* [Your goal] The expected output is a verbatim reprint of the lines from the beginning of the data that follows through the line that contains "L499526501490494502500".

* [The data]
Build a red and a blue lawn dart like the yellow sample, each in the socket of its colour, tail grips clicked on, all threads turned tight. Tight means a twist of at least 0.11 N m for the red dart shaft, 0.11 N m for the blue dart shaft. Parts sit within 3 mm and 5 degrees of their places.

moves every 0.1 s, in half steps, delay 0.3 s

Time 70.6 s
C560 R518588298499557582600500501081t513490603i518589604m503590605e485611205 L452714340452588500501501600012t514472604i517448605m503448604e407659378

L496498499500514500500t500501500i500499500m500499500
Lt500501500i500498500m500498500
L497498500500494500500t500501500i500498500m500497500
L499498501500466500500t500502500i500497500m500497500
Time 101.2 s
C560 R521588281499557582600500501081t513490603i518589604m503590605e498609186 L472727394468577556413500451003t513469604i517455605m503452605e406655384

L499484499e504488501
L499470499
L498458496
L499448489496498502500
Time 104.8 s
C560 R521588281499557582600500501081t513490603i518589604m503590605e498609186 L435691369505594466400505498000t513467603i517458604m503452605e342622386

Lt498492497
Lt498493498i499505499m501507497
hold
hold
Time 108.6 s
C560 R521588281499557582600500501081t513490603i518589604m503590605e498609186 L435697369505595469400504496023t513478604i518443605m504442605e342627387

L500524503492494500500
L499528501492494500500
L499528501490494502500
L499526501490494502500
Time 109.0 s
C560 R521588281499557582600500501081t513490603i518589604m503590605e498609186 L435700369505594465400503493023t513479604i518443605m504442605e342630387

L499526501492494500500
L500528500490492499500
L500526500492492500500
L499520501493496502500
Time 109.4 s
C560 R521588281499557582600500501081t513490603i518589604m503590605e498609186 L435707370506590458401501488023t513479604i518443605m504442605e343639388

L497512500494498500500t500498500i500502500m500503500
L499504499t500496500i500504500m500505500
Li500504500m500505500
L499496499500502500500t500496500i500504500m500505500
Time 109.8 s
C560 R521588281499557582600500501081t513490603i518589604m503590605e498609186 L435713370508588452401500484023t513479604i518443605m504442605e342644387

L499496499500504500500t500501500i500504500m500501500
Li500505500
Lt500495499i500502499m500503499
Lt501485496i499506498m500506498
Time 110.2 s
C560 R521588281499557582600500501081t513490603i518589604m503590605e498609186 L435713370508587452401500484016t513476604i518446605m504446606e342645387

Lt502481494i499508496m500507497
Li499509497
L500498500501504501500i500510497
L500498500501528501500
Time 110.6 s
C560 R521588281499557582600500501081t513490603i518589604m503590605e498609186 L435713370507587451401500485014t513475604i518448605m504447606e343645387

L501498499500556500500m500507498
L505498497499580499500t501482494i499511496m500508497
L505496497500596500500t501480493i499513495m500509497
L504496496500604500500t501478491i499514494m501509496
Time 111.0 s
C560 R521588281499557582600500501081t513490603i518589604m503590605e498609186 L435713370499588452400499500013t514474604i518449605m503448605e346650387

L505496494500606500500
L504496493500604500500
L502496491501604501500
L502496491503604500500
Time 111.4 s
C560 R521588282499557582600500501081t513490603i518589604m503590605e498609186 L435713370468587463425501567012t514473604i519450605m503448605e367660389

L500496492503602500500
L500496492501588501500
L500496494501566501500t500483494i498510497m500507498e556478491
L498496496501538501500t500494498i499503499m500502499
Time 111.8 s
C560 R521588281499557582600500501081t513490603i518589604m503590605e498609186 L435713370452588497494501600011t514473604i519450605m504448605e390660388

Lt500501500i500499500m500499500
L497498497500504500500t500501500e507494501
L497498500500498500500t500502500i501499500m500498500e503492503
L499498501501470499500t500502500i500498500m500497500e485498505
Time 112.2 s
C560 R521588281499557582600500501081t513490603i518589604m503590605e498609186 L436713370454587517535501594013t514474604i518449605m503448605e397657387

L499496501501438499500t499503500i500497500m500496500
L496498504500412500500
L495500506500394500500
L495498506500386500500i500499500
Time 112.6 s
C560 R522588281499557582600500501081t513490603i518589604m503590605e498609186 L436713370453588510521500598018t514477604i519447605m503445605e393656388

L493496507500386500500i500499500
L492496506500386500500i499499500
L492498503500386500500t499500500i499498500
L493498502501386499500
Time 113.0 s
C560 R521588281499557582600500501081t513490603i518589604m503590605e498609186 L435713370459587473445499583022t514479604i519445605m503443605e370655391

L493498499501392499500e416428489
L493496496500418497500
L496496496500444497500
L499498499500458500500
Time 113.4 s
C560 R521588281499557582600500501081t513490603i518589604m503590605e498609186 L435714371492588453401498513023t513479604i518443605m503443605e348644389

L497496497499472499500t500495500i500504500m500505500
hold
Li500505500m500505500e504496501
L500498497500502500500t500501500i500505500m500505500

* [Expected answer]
Build a red and a blue lawn dart like the yellow sample, each in the socket of its colour, tail grips clicked on, all threads turned tight. Tight means a twist of at least 0.11 N m for the red dart shaft, 0.11 N m for the blue dart shaft. Parts sit within 3 mm and 5 degrees of their places.

moves every 0.1 s, in half steps, delay 0.3 s

Time 70.6 s
C560 R518588298499557582600500501081t513490603i518589604m503590605e485611205 L452714340452588500501501600012t514472604i517448605m503448604e407659378

L496498499500514500500t500501500i500499500m500499500
Lt500501500i500498500m500498500
L497498500500494500500t500501500i500498500m500497500
L499498501500466500500t500502500i500497500m500497500
Time 101.2 s
C560 R521588281499557582600500501081t513490603i518589604m503590605e498609186 L472727394468577556413500451003t513469604i517455605m503452605e406655384

L499484499e504488501
L499470499
L498458496
L499448489496498502500
Time 104.8 s
C560 R521588281499557582600500501081t513490603i518589604m503590605e498609186 L435691369505594466400505498000t513467603i517458604m503452605e342622386

Lt498492497
Lt498493498i499505499m501507497
hold
hold
Time 108.6 s
C560 R521588281499557582600500501081t513490603i518589604m503590605e498609186 L435697369505595469400504496023t513478604i518443605m504442605e342627387

L500524503492494500500
L499528501492494500500
L499528501490494502500
L499526501490494502500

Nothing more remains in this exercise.